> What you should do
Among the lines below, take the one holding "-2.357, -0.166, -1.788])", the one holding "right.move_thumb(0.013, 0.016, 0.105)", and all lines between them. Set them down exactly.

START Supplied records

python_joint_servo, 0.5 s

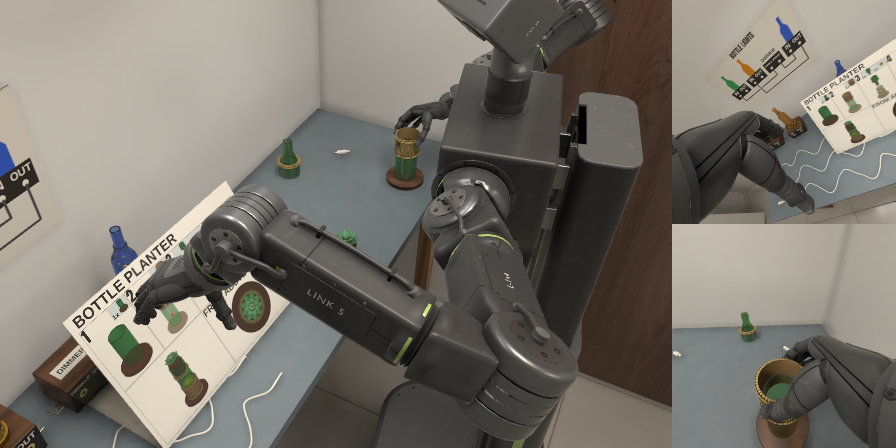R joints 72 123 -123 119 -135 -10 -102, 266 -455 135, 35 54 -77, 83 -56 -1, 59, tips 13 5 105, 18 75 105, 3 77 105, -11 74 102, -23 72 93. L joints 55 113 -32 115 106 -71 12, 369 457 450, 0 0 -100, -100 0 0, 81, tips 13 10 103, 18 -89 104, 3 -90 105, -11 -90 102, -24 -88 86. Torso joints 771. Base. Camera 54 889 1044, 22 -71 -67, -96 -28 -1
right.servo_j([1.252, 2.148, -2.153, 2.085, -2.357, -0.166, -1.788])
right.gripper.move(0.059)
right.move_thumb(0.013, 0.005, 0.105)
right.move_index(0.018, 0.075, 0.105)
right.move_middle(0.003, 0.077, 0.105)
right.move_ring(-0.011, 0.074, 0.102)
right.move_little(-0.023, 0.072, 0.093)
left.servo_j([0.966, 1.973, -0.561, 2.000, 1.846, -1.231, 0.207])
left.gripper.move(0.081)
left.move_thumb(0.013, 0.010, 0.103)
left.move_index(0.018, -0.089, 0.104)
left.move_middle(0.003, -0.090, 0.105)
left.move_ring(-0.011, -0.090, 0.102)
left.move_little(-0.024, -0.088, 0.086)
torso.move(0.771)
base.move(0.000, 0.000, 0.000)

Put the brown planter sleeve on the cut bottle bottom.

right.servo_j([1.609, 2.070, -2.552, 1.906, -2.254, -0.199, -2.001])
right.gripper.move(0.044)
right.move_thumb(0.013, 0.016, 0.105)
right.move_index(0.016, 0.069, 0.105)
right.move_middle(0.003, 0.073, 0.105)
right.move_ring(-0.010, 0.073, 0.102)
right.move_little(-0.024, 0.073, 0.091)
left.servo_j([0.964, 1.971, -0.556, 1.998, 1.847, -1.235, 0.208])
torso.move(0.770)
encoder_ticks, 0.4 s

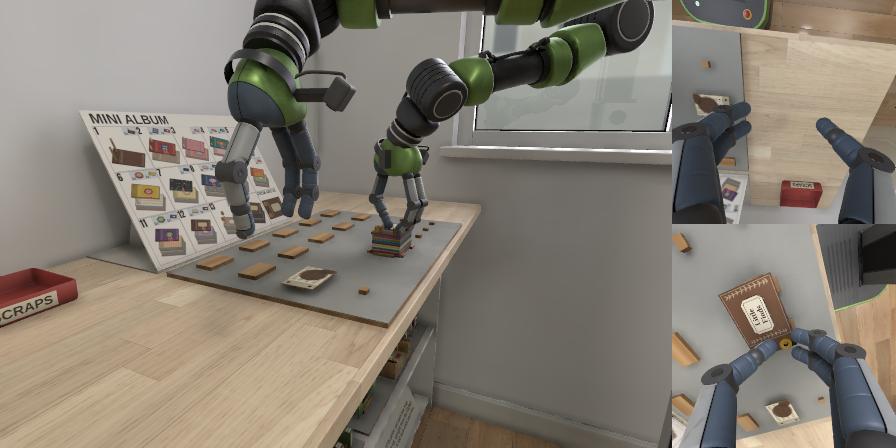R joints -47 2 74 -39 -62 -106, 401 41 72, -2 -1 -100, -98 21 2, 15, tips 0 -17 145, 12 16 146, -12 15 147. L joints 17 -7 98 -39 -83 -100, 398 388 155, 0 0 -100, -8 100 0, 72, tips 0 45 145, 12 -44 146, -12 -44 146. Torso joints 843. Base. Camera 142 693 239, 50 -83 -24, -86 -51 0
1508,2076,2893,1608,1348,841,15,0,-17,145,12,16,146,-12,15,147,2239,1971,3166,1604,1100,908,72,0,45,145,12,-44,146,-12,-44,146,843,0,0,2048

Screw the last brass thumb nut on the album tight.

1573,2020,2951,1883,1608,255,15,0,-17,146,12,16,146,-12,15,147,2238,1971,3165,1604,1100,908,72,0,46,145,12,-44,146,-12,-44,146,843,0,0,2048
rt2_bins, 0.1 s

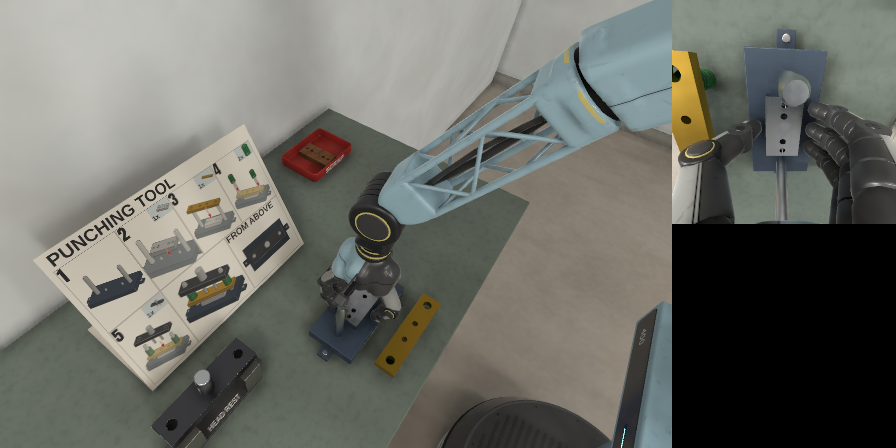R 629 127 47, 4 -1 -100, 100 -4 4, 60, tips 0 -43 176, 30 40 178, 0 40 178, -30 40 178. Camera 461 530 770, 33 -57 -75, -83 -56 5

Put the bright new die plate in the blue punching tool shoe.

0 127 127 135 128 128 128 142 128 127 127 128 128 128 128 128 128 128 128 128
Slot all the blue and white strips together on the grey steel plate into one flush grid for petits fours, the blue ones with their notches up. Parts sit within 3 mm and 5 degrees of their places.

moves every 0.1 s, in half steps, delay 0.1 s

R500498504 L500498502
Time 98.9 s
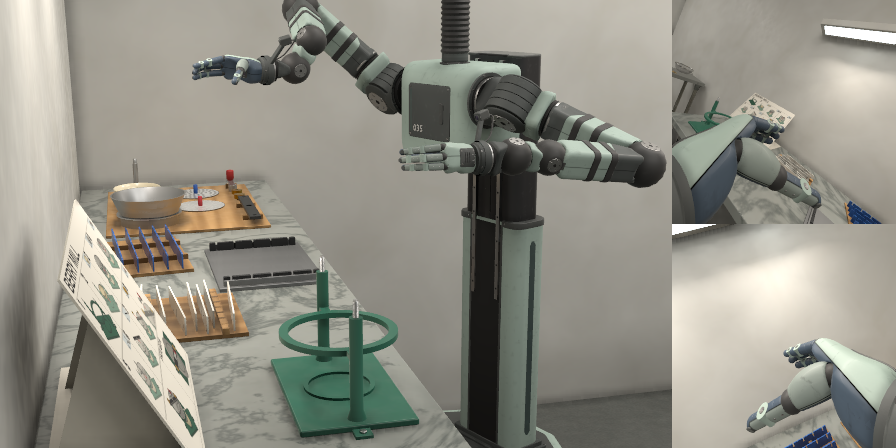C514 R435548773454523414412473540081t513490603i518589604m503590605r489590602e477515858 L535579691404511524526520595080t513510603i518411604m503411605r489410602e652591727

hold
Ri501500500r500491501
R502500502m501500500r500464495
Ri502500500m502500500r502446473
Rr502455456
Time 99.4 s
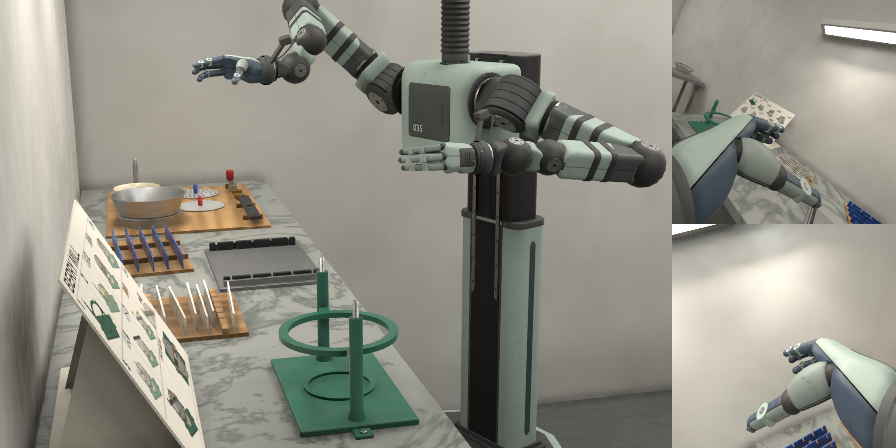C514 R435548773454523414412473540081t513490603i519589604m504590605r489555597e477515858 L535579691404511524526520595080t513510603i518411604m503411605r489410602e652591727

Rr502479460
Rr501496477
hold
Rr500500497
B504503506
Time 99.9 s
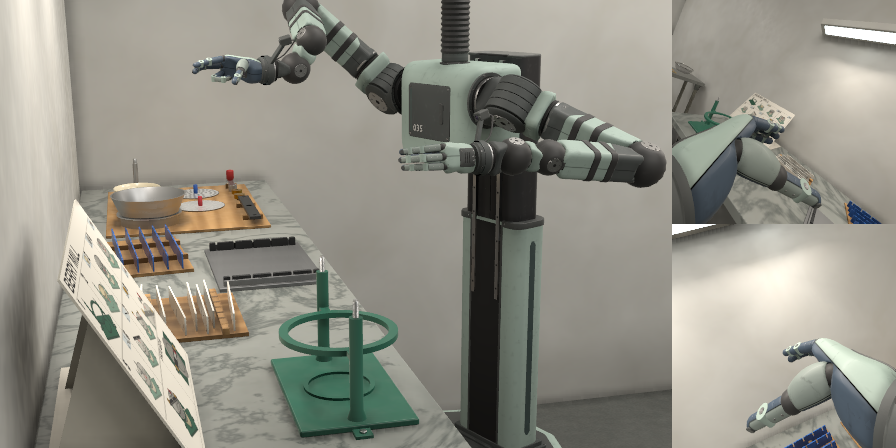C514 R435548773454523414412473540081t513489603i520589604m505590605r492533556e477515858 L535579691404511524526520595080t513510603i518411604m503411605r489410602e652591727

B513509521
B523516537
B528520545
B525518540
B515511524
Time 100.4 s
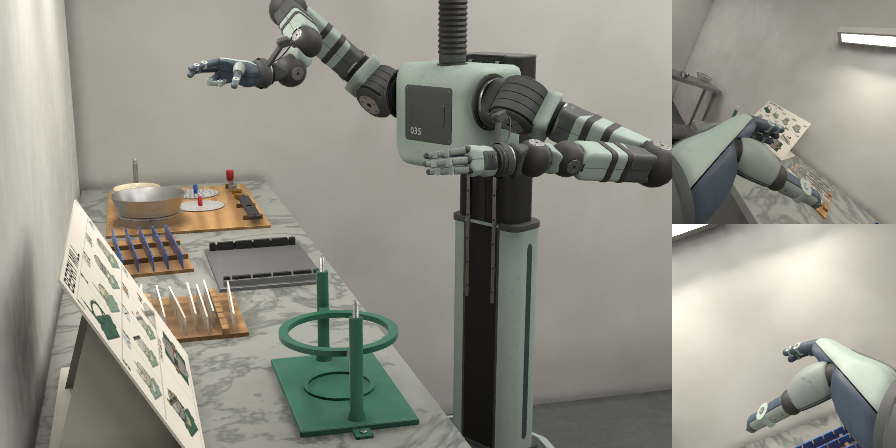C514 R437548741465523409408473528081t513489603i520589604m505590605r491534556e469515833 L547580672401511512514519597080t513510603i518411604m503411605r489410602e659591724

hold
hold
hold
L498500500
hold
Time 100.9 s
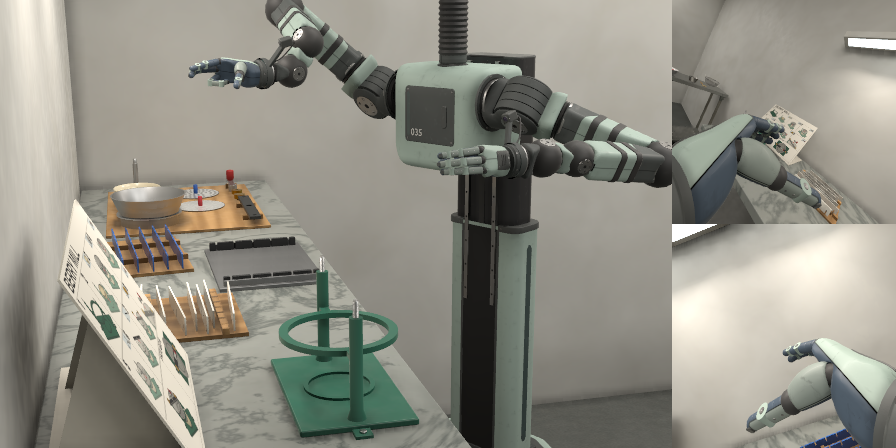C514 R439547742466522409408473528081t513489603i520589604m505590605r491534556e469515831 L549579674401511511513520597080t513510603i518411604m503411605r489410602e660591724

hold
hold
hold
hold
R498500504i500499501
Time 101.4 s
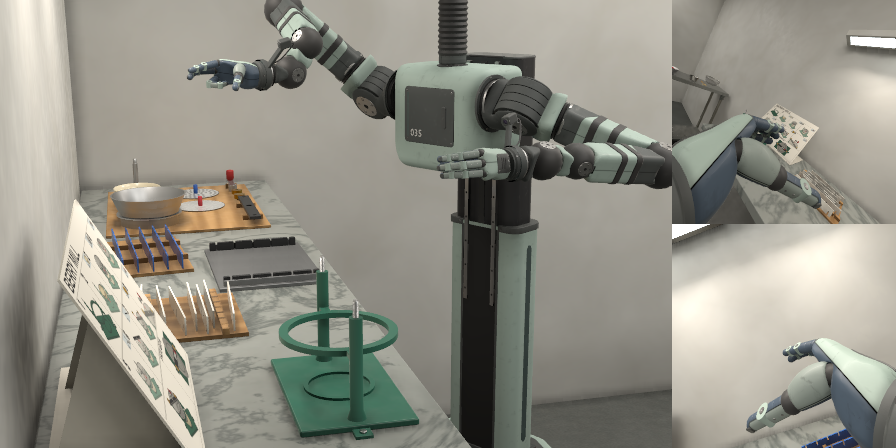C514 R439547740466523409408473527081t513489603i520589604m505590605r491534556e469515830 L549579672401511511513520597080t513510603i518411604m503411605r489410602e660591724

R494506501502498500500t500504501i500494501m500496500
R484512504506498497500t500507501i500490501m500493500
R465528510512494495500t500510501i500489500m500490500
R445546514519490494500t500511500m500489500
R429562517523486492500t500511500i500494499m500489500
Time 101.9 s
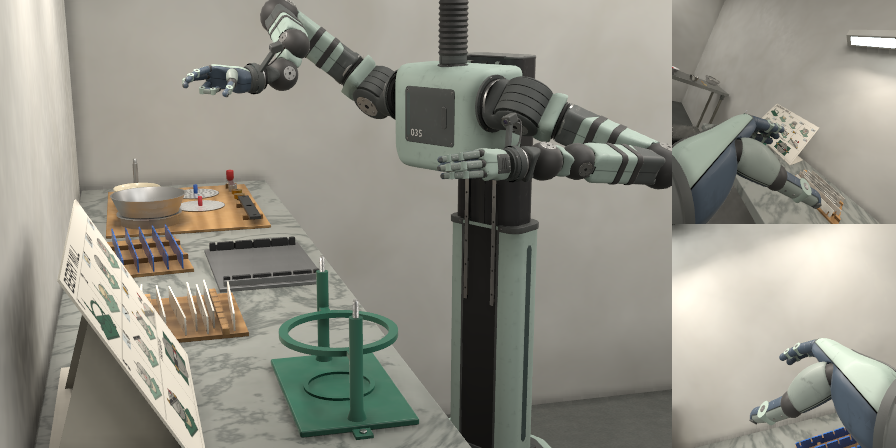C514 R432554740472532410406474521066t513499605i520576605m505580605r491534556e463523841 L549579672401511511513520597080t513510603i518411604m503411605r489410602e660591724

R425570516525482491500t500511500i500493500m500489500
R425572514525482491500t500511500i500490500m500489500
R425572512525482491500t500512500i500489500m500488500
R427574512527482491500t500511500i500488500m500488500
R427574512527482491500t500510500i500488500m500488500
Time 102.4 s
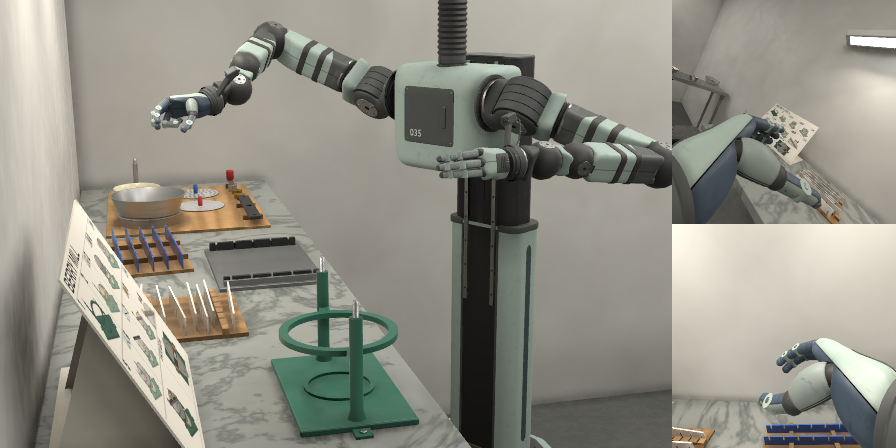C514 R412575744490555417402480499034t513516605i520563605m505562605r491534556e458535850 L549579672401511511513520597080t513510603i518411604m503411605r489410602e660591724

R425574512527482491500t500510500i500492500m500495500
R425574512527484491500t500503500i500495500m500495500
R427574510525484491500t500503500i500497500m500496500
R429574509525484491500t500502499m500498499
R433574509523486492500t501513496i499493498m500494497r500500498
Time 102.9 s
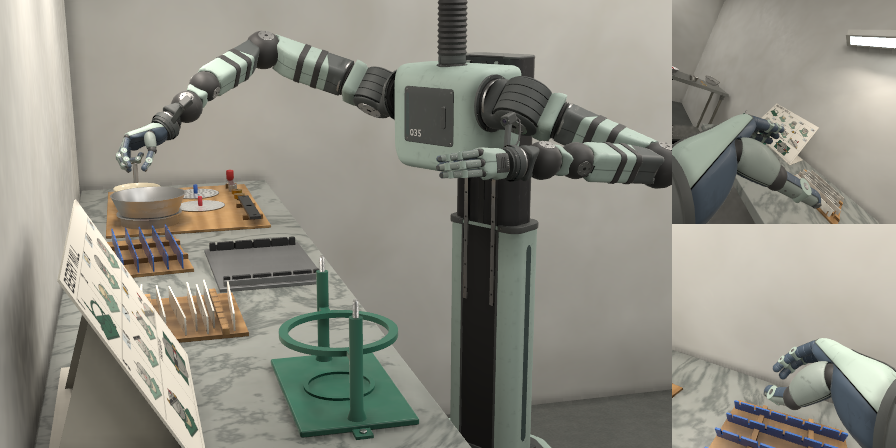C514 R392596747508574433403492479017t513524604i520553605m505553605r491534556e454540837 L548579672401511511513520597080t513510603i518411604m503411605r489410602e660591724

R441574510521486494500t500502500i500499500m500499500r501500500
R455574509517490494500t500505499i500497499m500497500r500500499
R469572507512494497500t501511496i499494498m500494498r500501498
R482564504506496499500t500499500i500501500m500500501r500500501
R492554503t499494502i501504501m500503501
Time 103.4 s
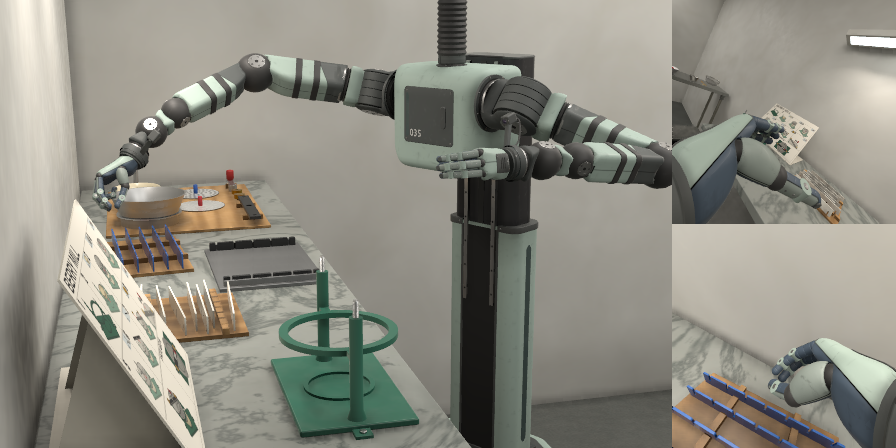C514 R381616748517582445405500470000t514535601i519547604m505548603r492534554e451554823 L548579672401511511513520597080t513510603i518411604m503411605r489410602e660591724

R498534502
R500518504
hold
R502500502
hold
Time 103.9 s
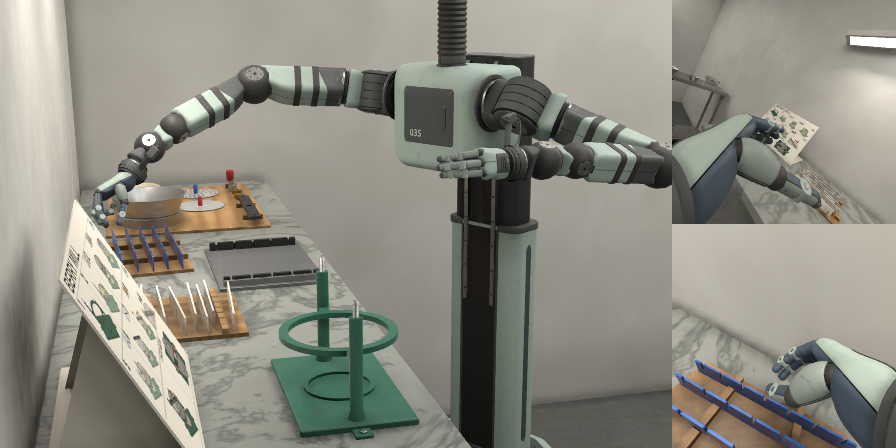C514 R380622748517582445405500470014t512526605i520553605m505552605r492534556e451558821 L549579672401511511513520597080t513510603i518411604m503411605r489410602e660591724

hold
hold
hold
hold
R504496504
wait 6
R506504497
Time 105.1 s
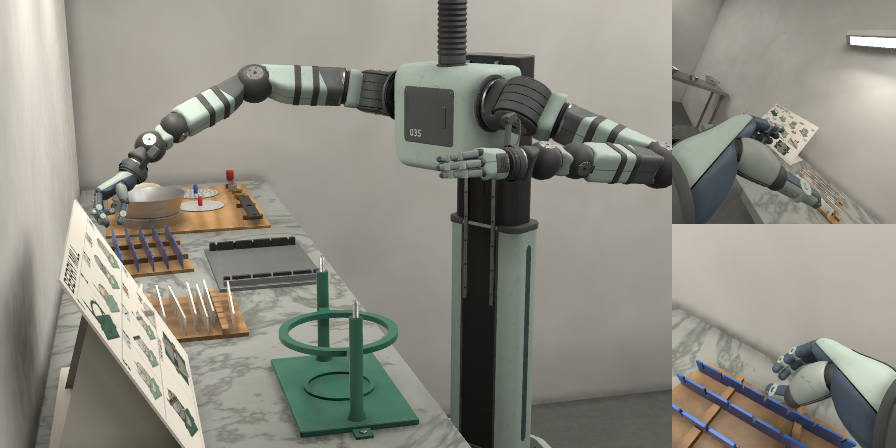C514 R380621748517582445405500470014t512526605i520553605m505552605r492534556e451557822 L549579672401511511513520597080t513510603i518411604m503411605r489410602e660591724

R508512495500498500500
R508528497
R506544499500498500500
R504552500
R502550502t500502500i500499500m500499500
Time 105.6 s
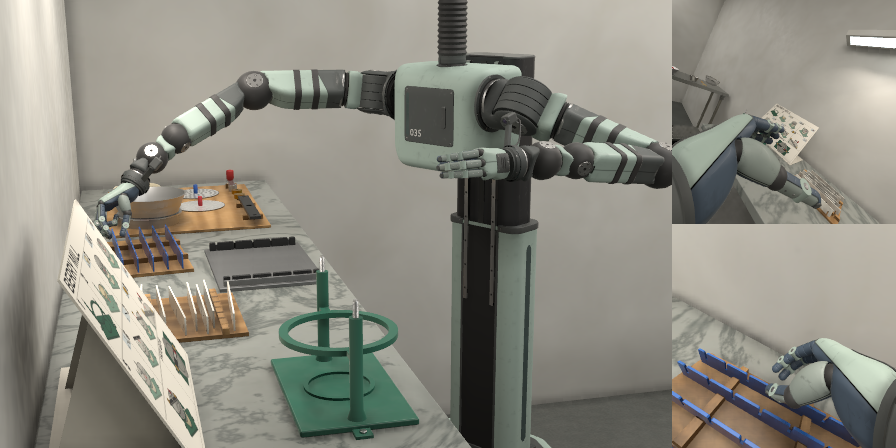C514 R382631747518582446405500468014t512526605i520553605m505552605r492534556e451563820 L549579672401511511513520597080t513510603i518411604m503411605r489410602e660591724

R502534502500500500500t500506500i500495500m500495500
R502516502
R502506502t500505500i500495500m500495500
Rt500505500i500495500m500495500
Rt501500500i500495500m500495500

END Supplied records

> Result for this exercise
right.servo_j([1.252, 2.148, -2.153, 2.085, -2.357, -0.166, -1.788])
right.gripper.move(0.059)
right.move_thumb(0.013, 0.005, 0.105)
right.move_index(0.018, 0.075, 0.105)
right.move_middle(0.003, 0.077, 0.105)
right.move_ring(-0.011, 0.074, 0.102)
right.move_little(-0.023, 0.072, 0.093)
left.servo_j([0.966, 1.973, -0.561, 2.000, 1.846, -1.231, 0.207])
left.gripper.move(0.081)
left.move_thumb(0.013, 0.010, 0.103)
left.move_index(0.018, -0.089, 0.104)
left.move_middle(0.003, -0.090, 0.105)
left.move_ring(-0.011, -0.090, 0.102)
left.move_little(-0.024, -0.088, 0.086)
torso.move(0.771)
base.move(0.000, 0.000, 0.000)

Put the brown planter sleeve on the cut bottle bottom.

right.servo_j([1.609, 2.070, -2.552, 1.906, -2.254, -0.199, -2.001])
right.gripper.move(0.044)
right.move_thumb(0.013, 0.016, 0.105)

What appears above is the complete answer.